# Are Fujisaki commitments binding if the factorization of the group is known?

If I understand correctly, a Fujisaki commitment is as follows: $$g^m \cdot h^r$$ mod $$n$$, where $$m$$ is a message, $$r$$ is a random number, there exists $$a$$ such that $$h^a = g$$, and $$n$$ is an RSA modulus.

Usually, when I read discussions about this scheme, the holder of the commitment does not know the prime factorization of $$n$$.

Is it a requirement that the order of the group be unknown to the creator of the commitment? (Note added assumption below.)

EDIT: Note that the message can be replaced with $$m+k\cdot \lambda(n)$$, where $$\lambda(n)$$ is the order of $$n$$. Though this is a threat to the commitment, I am more concerned with commitments of small values ($$m << \lambda(n)$$), so opening the commitment like this would be rejected. So I will rephrase:

Assuming $$m << \lambda(n)$$, is a Fujisaki Commitment binding if the prime factorization of $$n$$ is known?

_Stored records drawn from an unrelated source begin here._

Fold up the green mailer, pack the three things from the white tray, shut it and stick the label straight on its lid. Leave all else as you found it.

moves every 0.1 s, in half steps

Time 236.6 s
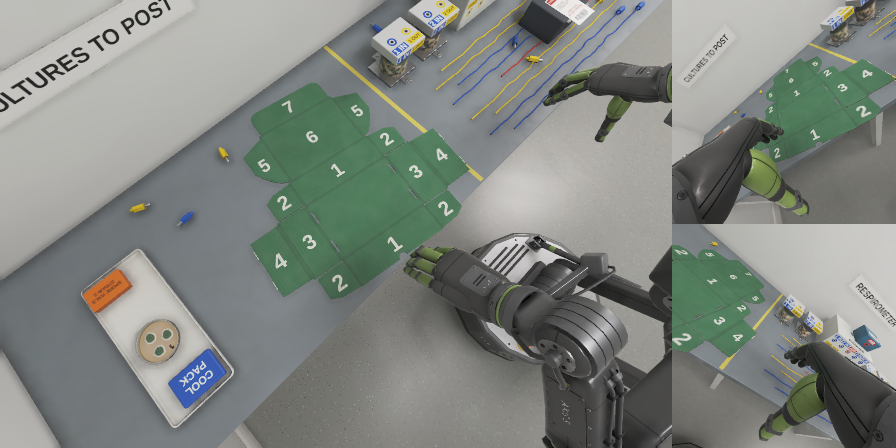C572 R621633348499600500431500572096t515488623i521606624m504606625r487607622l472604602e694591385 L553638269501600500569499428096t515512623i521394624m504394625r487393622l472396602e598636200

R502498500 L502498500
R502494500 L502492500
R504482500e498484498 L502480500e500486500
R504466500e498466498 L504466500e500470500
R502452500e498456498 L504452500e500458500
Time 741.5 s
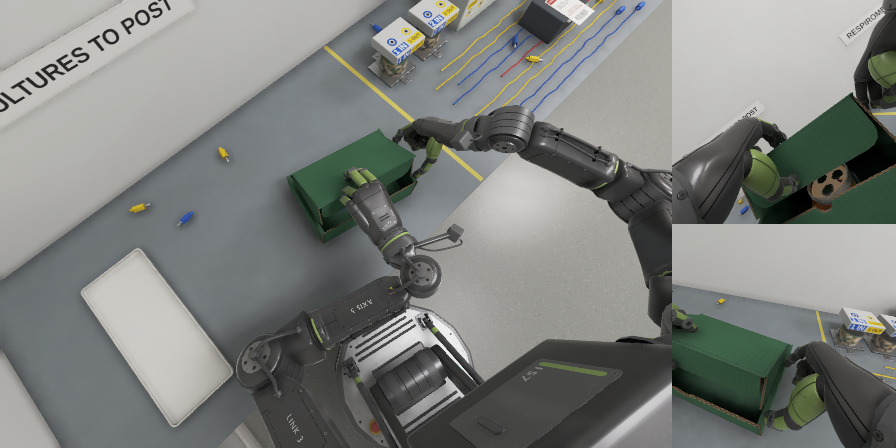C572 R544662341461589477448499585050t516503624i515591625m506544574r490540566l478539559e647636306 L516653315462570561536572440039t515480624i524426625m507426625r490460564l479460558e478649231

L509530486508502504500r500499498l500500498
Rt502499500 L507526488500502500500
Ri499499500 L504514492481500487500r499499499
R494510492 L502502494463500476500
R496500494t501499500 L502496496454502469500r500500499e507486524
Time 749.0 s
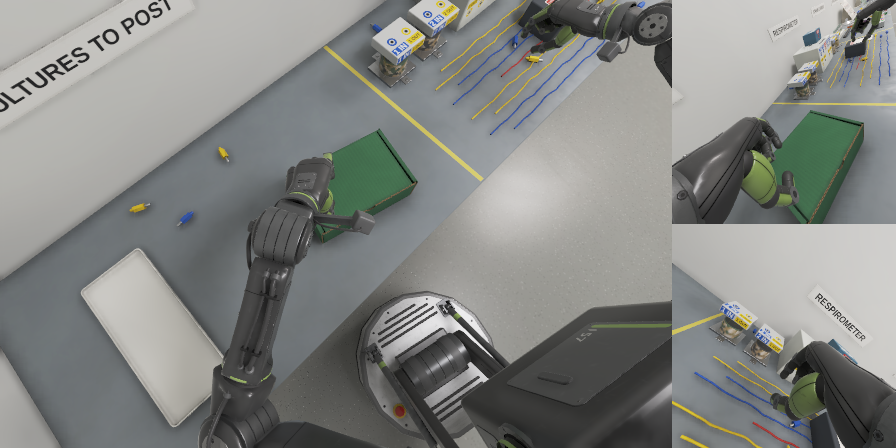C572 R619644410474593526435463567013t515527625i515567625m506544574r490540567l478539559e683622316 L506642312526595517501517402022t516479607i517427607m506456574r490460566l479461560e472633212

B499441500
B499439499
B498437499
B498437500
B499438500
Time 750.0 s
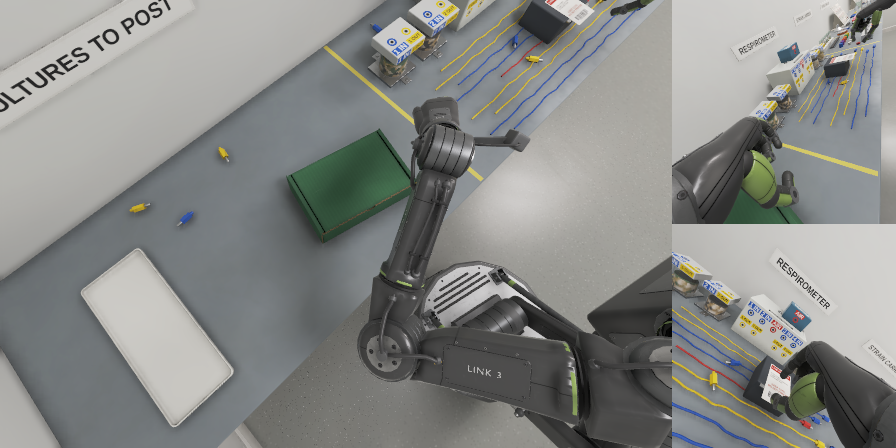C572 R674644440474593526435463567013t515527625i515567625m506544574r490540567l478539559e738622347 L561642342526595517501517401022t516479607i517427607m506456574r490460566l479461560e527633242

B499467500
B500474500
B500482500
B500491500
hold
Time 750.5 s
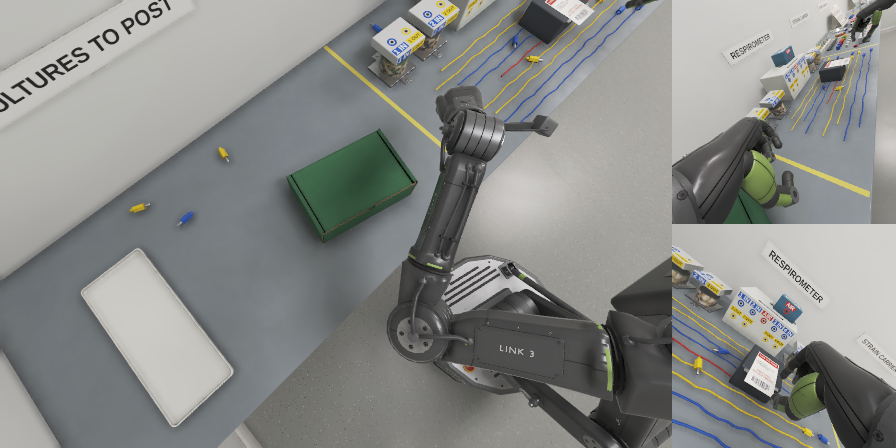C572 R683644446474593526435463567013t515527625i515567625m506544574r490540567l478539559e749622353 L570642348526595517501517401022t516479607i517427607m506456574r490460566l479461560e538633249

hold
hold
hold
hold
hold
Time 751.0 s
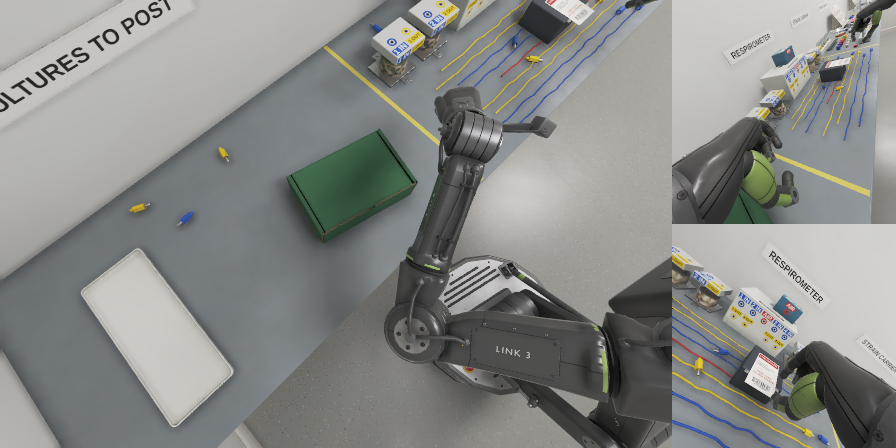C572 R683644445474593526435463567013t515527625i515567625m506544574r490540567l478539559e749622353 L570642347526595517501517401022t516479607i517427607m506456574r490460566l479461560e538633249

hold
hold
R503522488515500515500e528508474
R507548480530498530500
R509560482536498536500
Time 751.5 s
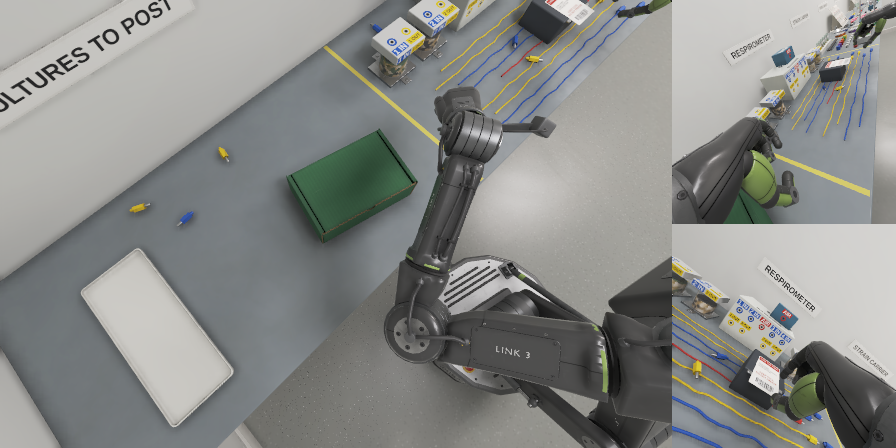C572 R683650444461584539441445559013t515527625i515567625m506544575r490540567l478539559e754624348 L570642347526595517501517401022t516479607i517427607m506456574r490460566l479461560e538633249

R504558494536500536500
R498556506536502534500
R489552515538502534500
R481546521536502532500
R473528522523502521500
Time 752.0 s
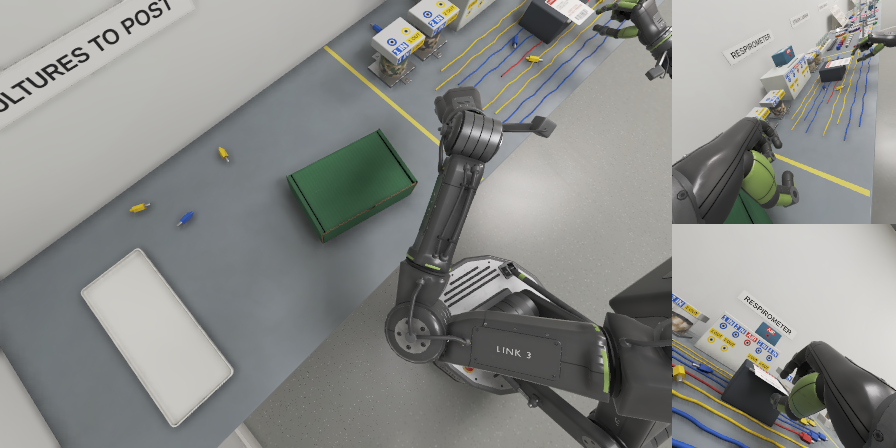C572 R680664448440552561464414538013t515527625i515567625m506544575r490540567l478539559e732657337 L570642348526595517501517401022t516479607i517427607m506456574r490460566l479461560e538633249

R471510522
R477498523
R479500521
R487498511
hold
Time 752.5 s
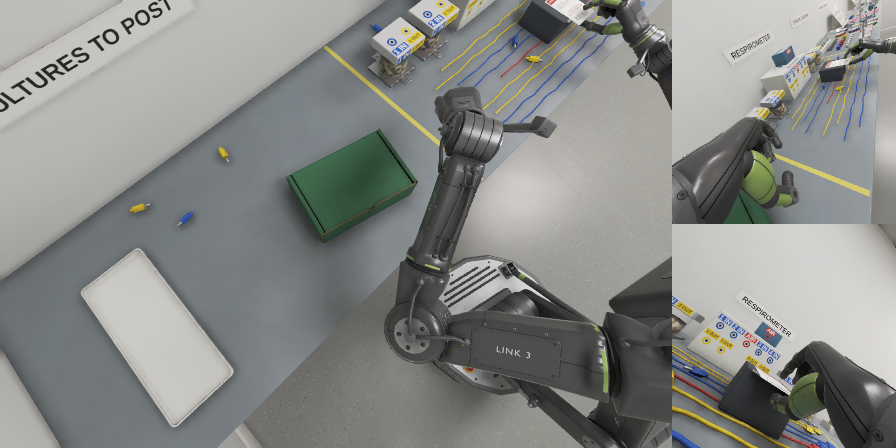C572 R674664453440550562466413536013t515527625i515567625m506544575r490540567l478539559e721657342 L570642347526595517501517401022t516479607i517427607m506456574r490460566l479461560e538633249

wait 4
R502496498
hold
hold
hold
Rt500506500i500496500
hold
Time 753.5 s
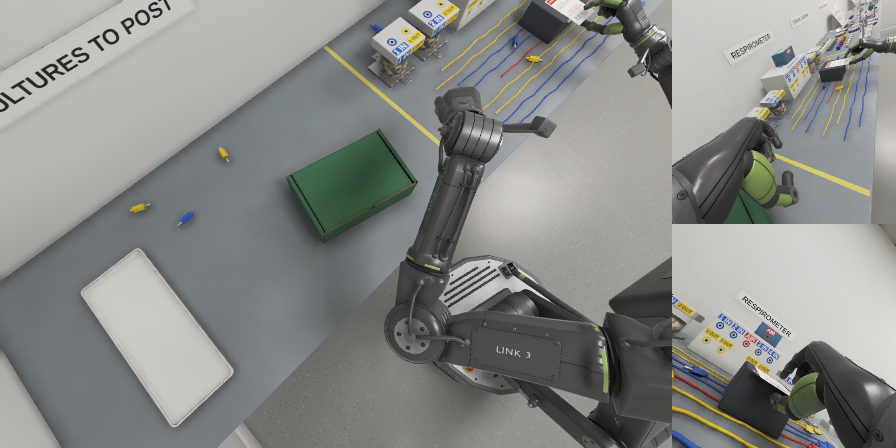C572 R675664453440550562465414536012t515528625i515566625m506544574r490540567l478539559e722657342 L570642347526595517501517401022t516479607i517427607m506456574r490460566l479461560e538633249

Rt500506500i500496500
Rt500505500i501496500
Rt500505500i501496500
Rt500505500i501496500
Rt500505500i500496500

• What happens if you claim to reveal $m + k\lambda(n)$ for any $k$? Can the verifier tell that you've done so instead of returning a message $m < \lambda(n)$? – Squeamish Ossifrage Jun 20 '19 at 16:50
• I didn't consider that because, in my use case, I have a range of possible expected values enforced by a range proof. $m + k \lambda(n)$ would be far outside this range. But, in general, this is correct. Especially considering that the other party probably doesn't know the order of $n$. – Zarquan Jun 20 '19 at 17:20

## 1 Answer

Yes! Note that in the original scheme there are two secrets the committer does not know:

1. The factorization of the modulus: $$N=pq$$
2. The value $$a$$ such that $$h^a=g$$.

Therefore, the commitment scheme is still binding, even if the factorization is known. Let's assume committer wants to open the commitment $$c=g^m h^r \mod N$$ to a different $$(m^{*},r^{*})$$. It means that she needs to find values $$(m^{*},r^{*})$$ such that:

$$g^m h^r=g^{m^{*}}h^{r^{*}} \mod N$$

$$\iff g^{m-m^{*}}h^{r-r^{*}}=(h^a)^{m-m^{*}}h^{r-r^{*}}=1 \mod N$$ Which equivalently gives the following equality in the exponents: $$\iff a(m-m^{*})+(r-r^{*})=0 \mod \phi(N)$$

Even if committer knows $$\phi(N)$$, she does not know $$a$$, therefore she cannot break the binding property, unless she additionally breaks the Discrete-Log in $$\mathbb{Z}^{*}_p$$ or $$\mathbb{Z}^{*}_q$$.

In most definitions of the Fujisaki commitment scheme, $$N$$ is chosen to be a product of safe primes, so commiter cannot even use Pohlig–Hellman algorithm efficiently, to calculate discrete logs modulo primes.

Trivially, if also $$a$$ is known to committer, then she can decommit to any $$m^{*}$$ by choosing an appropriate $$r^{*}$$ through solving the last equation in the exponents.